Fort in Sharjah, United Arab Emirates

Dhaid Fort, (Also known as Al Hisn Dhaid) is a restored C18th fortification in the city of Dhaid, Sharjah, in the United Arab Emirates.

It was an important interior stronghold for the Ruling families of Sharjah and Ras Al Khaimah and a key strategic asset in maintaining a historical Qawasim dominance of the inland areas of the Northern Emirates.

== Heritage ==
The reconstruction of the ruined fort took place between 2017 and 2021 and was undertaken on the orders of the Ruler of Sharjah and noted historian, Sheikh Dr Sultan bin Muhammed Al Qasimi. The original fortification dates back to 1750. The reconstruction of the fort and surrounding area involved the demolition of a number of illegal buildings, including labour accommodation. The reconstructed fort was intended to form the centre of a new heritage area in the city, including a public square, the restoration of the Al Sharia Mosque, the construction of a folklore market, the Al Sharia Souq, and majlis as well as a wildlife museum.

In July 2024, the Al Sharia Souq, consisting of 16 shops and constructed mainly in wood and palm fronds (Barasti) burned down. The cause of the fire remains unknown. The damaged souq was replaced with a concrete built 60-shop souq.

=== UNESCO ===
Dhaid Fort and the city's extensive oasis formed part of Sharjah's 2018 bid for UNESCO World Heritage Status, under the heading 'Sharjah, Gateway to the Trucial States', which also included the Heart of Sharjah; Sharjah Fort; the former barracks of the Trucial Oman Scouts in Mirgab; Al Mahatta Fort, the first airport in the Gulf; the coastal town of Khor Fakkan; the oasis and settlement of Wadi Helo and Fili Fort, all following the Heart of Sharjah theme of a return to the simplicity and natural lifestyles of the late 1950s.

== History ==
The largest inland city in the Emirate of Sharjah and also the oldest, the fertile oasis of Dhaid has long occupied a strategic location in the mouth of the important Wadi Siji.

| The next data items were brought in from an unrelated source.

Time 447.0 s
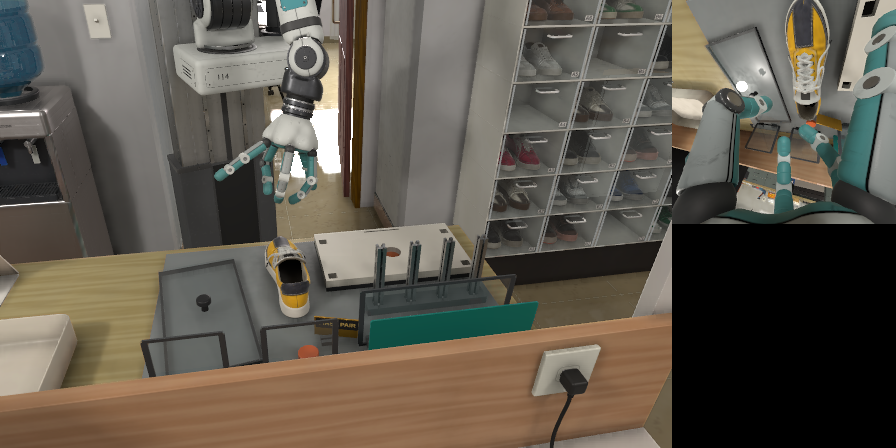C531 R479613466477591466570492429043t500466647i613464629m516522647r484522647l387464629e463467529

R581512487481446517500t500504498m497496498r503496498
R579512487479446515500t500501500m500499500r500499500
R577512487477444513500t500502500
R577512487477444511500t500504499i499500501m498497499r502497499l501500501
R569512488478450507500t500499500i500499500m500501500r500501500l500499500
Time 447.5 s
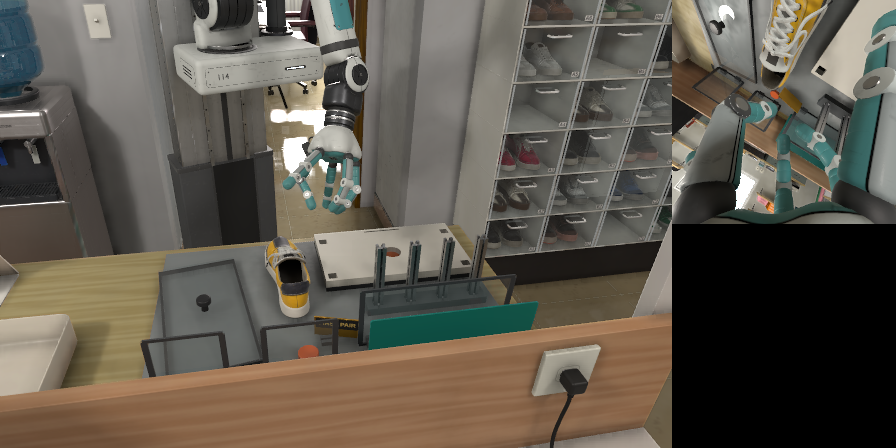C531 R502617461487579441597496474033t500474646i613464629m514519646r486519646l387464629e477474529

The city has been a centre of human habitation since the Neolithic and is located in an important crossroads between the Hajar Mountains, Jiri Plain and desert of Sharjah. The fort reflects the strategic importance of Dhaid as a Qawasim stronghold. The city was traditionally dominated by the Tanaij, Bani Qitab and Khawatir Bedouin tribes.

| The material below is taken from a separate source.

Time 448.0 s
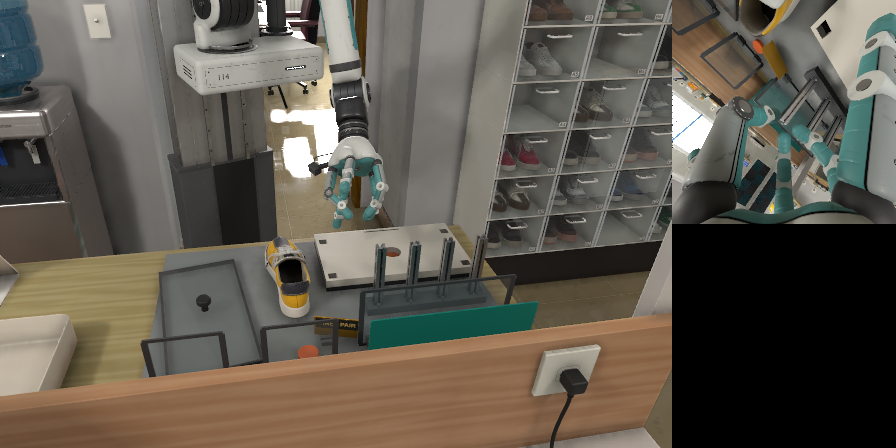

Dhaid Fort was a key element in the 1920s power struggle between the deposed Ruler of Sharjah, Sheikh Khalid bin Ahmad Al Qasimi and the Ruler, Sheikh Sultan bin Saqr Al Qasimi. Traditionally held on behalf of the Ruler of Sharjah by a Wali, Dhaid was a source of significant revenue (generating some 228 Maria Theresa Dollars annually in water rates, let alone the substantial revenues from dates and other agriculture in the area). An agreement was made between the two men that ceded Dhaid to Khalid bin Ahmad, but the fort was held by Bedouin loyal to Sultan bin Saqr. An agreement was made between the Al Qasimi Ruler of Ras Al Khaimah and the Sheikhs of two Bedouin tribes, the Bani Ka'ab and Na'im, that Dhaid would be held by Ras Al Khaimah on Khalid bin Ahmad's behalf, although the arrangement was never put fully in place, Khalid bin Ahmad taking possession of the fort and oasis in July 1928. By 1937, Khalid bin Ahmad was ruler of Dhaid, Kalba and Khor Fakkan.

The unusual structure of Dhaid Fort was noted by historian JG Lorimer in his 1915 survey and gazetteer of the region, in which he records a town of some 140 houses dominated by the "four-towered Al Qasimi fort, featuring two round and two square towers."